Gender-responsive budgeting improves policy effectiveness and coherence. Done well, it will also transform government accountability and transparency on gender and accelerate progress towards gender equality. It’s a no-brainer really.

Miranda Stewart said this in response:

Spoken as a true expert! You are right that the detailed work needed for gender impact analysis is time consuming and challenging, and issues arise about how to estimate costs and consider the data. It may be that a more targeted statement along specific government policy lines addressing gender inequality would be helpful. One issue I’m interested in highlighting is conflicting policies that undermine rather than reinforce overall policy goals.
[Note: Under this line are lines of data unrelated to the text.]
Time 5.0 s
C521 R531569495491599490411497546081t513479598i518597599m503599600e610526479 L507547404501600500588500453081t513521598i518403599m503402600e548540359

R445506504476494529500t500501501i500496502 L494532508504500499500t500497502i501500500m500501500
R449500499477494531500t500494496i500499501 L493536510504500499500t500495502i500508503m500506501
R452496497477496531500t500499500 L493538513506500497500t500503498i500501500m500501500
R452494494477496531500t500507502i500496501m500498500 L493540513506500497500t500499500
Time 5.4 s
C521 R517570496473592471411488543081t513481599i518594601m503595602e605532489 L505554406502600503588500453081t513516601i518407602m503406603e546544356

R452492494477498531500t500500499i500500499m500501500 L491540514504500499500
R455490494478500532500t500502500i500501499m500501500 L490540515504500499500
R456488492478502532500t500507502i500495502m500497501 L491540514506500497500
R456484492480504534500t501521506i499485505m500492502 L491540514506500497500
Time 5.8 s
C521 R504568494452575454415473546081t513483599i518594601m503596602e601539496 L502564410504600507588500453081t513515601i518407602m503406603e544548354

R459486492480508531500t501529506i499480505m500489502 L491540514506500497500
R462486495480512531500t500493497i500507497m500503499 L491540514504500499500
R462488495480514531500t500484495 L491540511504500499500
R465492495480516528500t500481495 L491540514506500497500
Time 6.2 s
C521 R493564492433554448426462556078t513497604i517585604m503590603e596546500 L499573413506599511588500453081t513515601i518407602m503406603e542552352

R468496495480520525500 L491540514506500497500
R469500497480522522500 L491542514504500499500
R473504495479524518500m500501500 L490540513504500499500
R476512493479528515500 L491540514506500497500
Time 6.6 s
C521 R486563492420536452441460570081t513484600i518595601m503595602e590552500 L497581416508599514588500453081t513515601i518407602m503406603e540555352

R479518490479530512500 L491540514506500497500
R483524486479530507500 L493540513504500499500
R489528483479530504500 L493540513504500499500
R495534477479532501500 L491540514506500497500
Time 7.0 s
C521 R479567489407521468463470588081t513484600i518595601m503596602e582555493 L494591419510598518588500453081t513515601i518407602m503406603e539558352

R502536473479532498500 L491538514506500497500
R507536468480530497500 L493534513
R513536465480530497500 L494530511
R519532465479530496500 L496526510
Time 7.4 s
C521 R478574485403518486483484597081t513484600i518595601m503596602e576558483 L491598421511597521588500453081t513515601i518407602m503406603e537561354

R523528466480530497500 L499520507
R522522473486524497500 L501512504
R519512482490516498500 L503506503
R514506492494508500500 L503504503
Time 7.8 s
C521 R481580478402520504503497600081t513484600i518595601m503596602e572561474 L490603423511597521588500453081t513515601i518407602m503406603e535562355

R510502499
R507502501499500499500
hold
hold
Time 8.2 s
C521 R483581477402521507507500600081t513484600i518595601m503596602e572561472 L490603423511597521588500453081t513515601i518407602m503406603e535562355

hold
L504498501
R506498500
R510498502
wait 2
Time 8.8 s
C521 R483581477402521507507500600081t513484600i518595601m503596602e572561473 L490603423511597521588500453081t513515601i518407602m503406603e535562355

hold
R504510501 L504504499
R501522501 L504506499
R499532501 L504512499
Graeme Bowman shared his views on patriarchal culture and how that can influence life:

The need for a women’s budget, and hence the empowerment of girls and women, reflects a mega-trend that is gradually moving us away from the world’s dominant ‘human operating system’, which grew out of the archaic and toxic values of patriarchy. (Just to be clear, patriarchy is not synonymous with ‘men’, and the absence of patriarchy does not mean it is replaced by matriarchy.)

Trying to change the world without understanding patriarchy is like trying to go to the moon without understanding gravity. While it may not always be apparent amid the confusion and complexity of everyday life and business, we are, I believe, experiencing a global transition towards a non-patriarchal future, where a different set of values – far more congruent with the way our planet works – will govern human behaviour and decision making.


Pi and its part in the most beautiful formula in mathematics

Finally, Pi Day may have passed us by, but Neil Ruedlinger has provided a mathematical excuse to eat pie:

I went a bit extra nerdy and calculated the other day that on Pi Day, the best approximate time to consume a pie or a pizza, would be: 3:08:30pm.

How did I calculate this? Well from 3.14159265358979323… taking away the 3 for 3pm, leaves 0.14159265358979323… multiplied by 60 gives:8.4955592153875938 taking away 8 leaves 0.4955592153875938… multiplied by 60 gives 29.733552923255628, which we may be excused in rounding up to 30 seconds?